Some details of such an approach are set forth at the conclusion of this memorandum following a review of some of the reasons that lead us to recommend it.

I. The Absence of Regional Unity

Our continuing efforts to stimulate our missions in the field recently led an American official in Guatemala to respond that:

“Our problem, our struggle, our mental anguish in dealing with Latin Americans derives from the fact that, as has been often stated but not recognized in the highest levels of our government or in its organizational structure, Latin America is really extremely diverse and getting more so. Now, with the inclusion of the West Indies, it is more diverse than ever. Add the emergence of Brazil and Mexico, and to some extent Venezuela, as first-rate powers approaching equal importance to Italy or even France or the UK: Brazil because of its economic explosion and nascent military power; Mexico because of its rapid growth, intellectual leadership, and contiguity to the United States; and Venezuela because of its petro-power; and the answer is that we should stop trying to deal with Latin America as a region.”

The prescription is so stark as to provoke incredulity. Yet you will remember that our planning talks team returned from South America ten months ago emphasizing the differences among the countries visited. And a recent S/P traveler to Central America was struck by the individuality of each of the five lovely countries normally lumped together under the “banana republic” label. Have we been pursuing a will-o’-the-wisp in seeking to find a common denominator?

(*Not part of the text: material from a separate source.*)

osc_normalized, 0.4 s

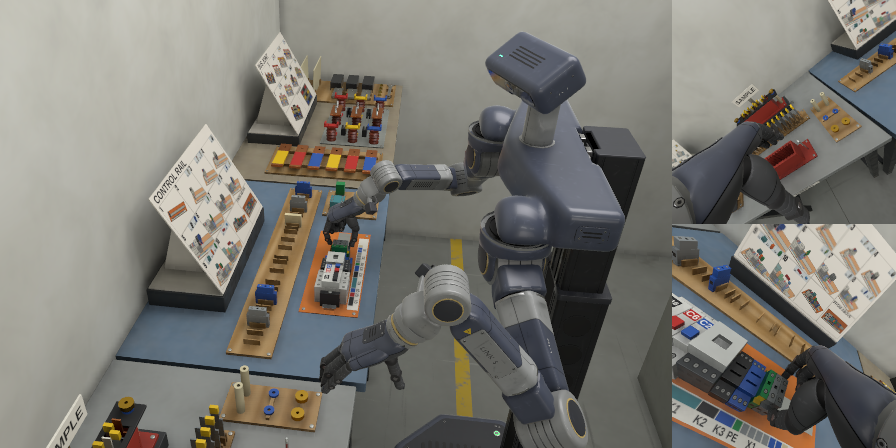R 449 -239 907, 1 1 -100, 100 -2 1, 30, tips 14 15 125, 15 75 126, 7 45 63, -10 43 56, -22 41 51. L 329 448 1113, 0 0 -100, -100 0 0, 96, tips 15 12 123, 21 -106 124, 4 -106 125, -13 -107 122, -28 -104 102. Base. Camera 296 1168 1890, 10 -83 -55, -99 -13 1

Abstracting somewhat, daily events in the hemisphere reveal numerous signs of fragmentation both internally and internationally:

Latin America’s capacity to mobilize for positive international purposes is sharply limited by pervasive internal preoccupations and local rivalries. Despite visible industrial and institutional progress, the generalized commitment to “national development” has not led to a generalizable developmental pattern. Economic growth remains uneven and vulnerable to international fluctuations. Politically, lack of confidence compounds authoritarian tendencies and feeds foreign scapegoatism. Though competition for “regional leadership” is rampant, no one country is dominant.

The “hemispheric security” rationale that inspired U.S.-Latin American cooperation during World War II and to some extent the Cold War, has become increasingly marginal. Bilateral assistance programs, which during the 1960s frequently involved the U.S. Government deeply in [Page 109] Latin American life, have largely evaporated. They leave a residue of mutual disillusionment—just when internal scandals and self-doubt have tarnished the power of example of U.S. society. Meanwhile, détente, renewed interactions with Europe and Japan, and the emergence of “Third World” attitudes have broken down Latin America’s global isolation and heightened its diversity.

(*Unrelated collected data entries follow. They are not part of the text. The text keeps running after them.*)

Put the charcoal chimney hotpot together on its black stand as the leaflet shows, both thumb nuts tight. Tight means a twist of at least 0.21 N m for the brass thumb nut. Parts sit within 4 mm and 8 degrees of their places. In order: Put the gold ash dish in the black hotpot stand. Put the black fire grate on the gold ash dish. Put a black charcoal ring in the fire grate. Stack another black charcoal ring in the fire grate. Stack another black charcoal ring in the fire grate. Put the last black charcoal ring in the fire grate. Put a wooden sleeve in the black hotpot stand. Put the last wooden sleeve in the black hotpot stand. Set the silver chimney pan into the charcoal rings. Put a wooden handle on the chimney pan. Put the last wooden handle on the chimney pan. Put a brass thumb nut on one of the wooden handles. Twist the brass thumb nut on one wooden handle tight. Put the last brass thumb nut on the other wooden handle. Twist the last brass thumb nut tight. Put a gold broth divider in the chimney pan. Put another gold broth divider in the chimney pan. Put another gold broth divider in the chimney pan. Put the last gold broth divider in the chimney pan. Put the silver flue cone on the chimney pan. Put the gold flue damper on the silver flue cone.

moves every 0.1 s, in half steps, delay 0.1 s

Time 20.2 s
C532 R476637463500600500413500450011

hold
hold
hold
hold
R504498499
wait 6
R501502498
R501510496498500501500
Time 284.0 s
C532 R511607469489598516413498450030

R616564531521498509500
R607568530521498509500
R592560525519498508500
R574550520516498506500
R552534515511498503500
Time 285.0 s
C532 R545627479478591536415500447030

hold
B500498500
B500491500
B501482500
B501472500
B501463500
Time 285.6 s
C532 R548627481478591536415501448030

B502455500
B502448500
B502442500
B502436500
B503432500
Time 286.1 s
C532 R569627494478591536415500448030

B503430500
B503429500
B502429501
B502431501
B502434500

Venezuela’s President may ultimately be right in arguing that “Latin America is a nation in formation.” But the indisputable fact is that, in the wake of local growth and the relative decline of U.S. hegemony, the hemisphere’s daily life is increasingly marked by the discord of virulent provincialisms.

Not all of this discord is due to internal factors. Unprecedented economic growth—an average of more than seven percent for all countries each of the past three years—has been fed by growing dependence on external markets and capital now threatened by international inflation and economic controversy. Even progress has thus come to appear suspect. In theory growing interdependence could lead to a greater willingness to cooperate internationally. In practice, the addition of economic uncertainties to the domestic social and political pressures that have already tended to undermine democratic regimes in most countries appears to be fueling pessimism and inability to cooperate.

II. Consequences of Disunity

The extent of regional disunity and differentiation has tended to be disguised by the existence of the inter-American system, and by the fact that our regional overtures now typically encounter the Latin American states aligned in a common bloc to which the United States is expected to respond, but from which it is excluded. Disunity, however, affects relations among Latin American states almost as much as their relations with the United States. The parallel fates of the informal New Dialogue MFMs and of the Mexican-Venezuelan initiative to establish SELA, a purely Latin American economic organization, are instructive.

A. The New Dialogue MFMs

In taking up your offer of a New Dialogue, the Latin Americans established a confrontational agenda, rejected your call for “community,” and insisted on a format that essentially called for U.S. concessions.

Despite our best efforts to establish a framework of mutuality in the two MFM Working Groups, the Latin Americans remained committed to their strategy of seeking to force concessions by an adamantly unified approach. We, in turn, made clear that we were prepared neither to legislate unbalanced restrictions on multinational corporations, nor to engage in a massive new assistance program for the transfer of technology.

Then, in sharp contrast to the EEC’s forthcoming Lome posture, the 1974 Trade Act conditioned GSP with the restrictive provisions—anti-OPEC, Gonzalez, Hickenlooper, and so forth—that the Latins had [Page 110] been pleading with us to end, and which to them foreshadowed U.S. opposition to their commercial expansion. The Trade Act fiasco sealed the conclusion already beginning to be shared by most governments, including ours: although a catalog of problems had indeed been identified, the New Dialogue offered few immediate prospects for concrete action as it was then evolving.

B. SELA

The Mexican-Venezuelan initiative to establish SELA as a vehicle for coordinating regional economic relationships without the United States is now running into difficulties strongly reminiscent of the original New Dialogue meetings, but on a Latin American scale. The smaller countries are invoking “regional solidarity” in an effort to extract concessions for the “relatively less developed.” Brazil, meanwhile, is quietly repeating its New Dialogue performance: accepting participation in principle, so as not to be isolated, but deferring practical commitment so as not to lose global flexibility.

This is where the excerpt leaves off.